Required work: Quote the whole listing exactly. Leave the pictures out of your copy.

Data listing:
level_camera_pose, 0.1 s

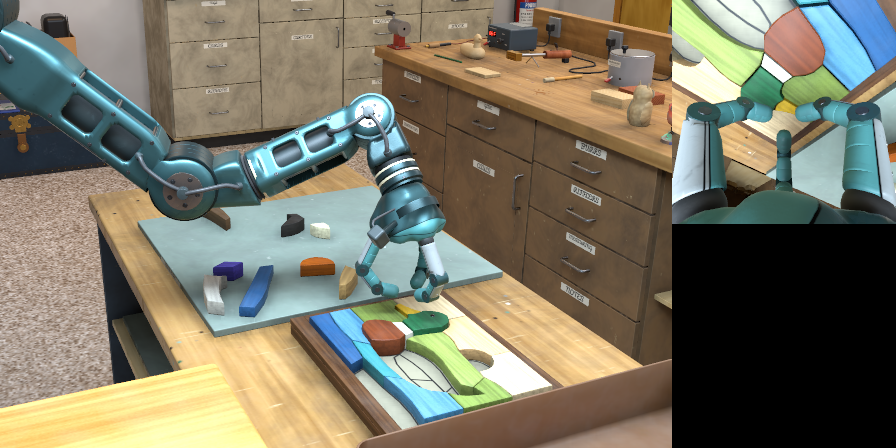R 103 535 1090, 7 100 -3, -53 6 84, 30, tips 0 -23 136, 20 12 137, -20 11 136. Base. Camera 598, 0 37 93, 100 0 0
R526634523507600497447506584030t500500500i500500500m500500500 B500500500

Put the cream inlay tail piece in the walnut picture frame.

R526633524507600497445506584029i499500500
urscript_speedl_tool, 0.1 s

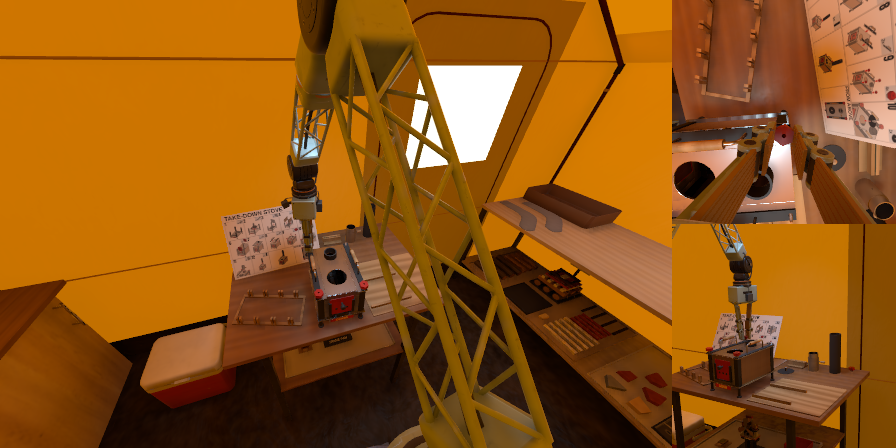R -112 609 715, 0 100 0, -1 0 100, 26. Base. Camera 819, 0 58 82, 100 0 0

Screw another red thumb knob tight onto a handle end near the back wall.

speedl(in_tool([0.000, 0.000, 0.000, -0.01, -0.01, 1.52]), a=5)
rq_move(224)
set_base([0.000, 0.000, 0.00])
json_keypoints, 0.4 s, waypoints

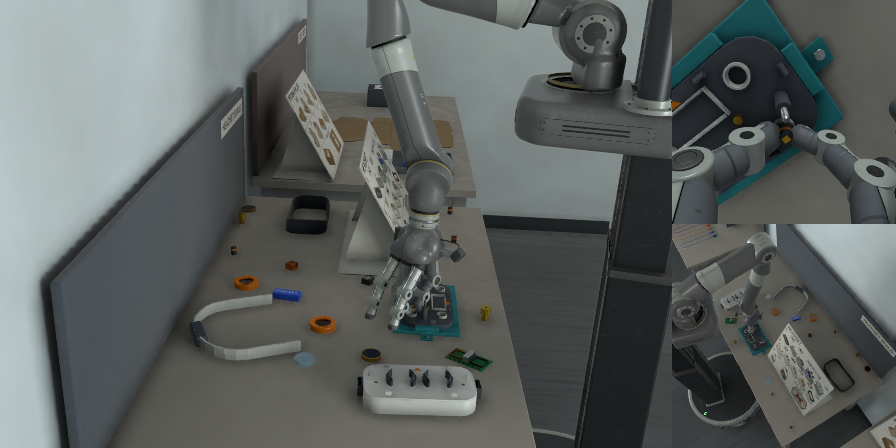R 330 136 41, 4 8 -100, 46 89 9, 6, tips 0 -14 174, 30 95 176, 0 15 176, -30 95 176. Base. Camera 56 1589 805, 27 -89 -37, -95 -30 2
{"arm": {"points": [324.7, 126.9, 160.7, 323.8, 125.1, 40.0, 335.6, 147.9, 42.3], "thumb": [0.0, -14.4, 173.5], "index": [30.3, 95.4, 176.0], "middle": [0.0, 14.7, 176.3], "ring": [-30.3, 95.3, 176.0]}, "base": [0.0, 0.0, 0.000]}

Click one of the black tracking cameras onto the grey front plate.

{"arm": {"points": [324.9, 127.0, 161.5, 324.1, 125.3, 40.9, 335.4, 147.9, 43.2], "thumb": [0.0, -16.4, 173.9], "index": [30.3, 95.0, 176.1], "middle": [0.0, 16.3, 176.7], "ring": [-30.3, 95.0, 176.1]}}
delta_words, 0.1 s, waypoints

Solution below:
level_camera_pose, 0.1 s

R 103 535 1090, 7 100 -3, -53 6 84, 30, tips 0 -23 136, 20 12 137, -20 11 136. Base. Camera 598, 0 37 93, 100 0 0
R526634523507600497447506584030t500500500i500500500m500500500 B500500500

Put the cream inlay tail piece in the walnut picture frame.

R526633524507600497445506584029i499500500
urscript_speedl_tool, 0.1 s

R -112 609 715, 0 100 0, -1 0 100, 26. Base. Camera 819, 0 58 82, 100 0 0

Screw another red thumb knob tight onto a handle end near the back wall.

speedl(in_tool([0.000, 0.000, 0.000, -0.01, -0.01, 1.52]), a=5)
rq_move(224)
set_base([0.000, 0.000, 0.00])
json_keypoints, 0.4 s, waypoints

R 330 136 41, 4 8 -100, 46 89 9, 6, tips 0 -14 174, 30 95 176, 0 15 176, -30 95 176. Base. Camera 56 1589 805, 27 -89 -37, -95 -30 2
{"arm": {"points": [324.7, 126.9, 160.7, 323.8, 125.1, 40.0, 335.6, 147.9, 42.3], "thumb": [0.0, -14.4, 173.5], "index": [30.3, 95.4, 176.0], "middle": [0.0, 14.7, 176.3], "ring": [-30.3, 95.3, 176.0]}, "base": [0.0, 0.0, 0.000]}

Click one of the black tracking cameras onto the grey front plate.

{"arm": {"points": [324.9, 127.0, 161.5, 324.1, 125.3, 40.9, 335.4, 147.9, 43.2], "thumb": [0.0, -16.4, 173.9], "index": [30.3, 95.0, 176.1], "middle": [0.0, 16.3, 176.7], "ring": [-30.3, 95.0, 176.1]}}
delta_words, 0.1 s, waypoints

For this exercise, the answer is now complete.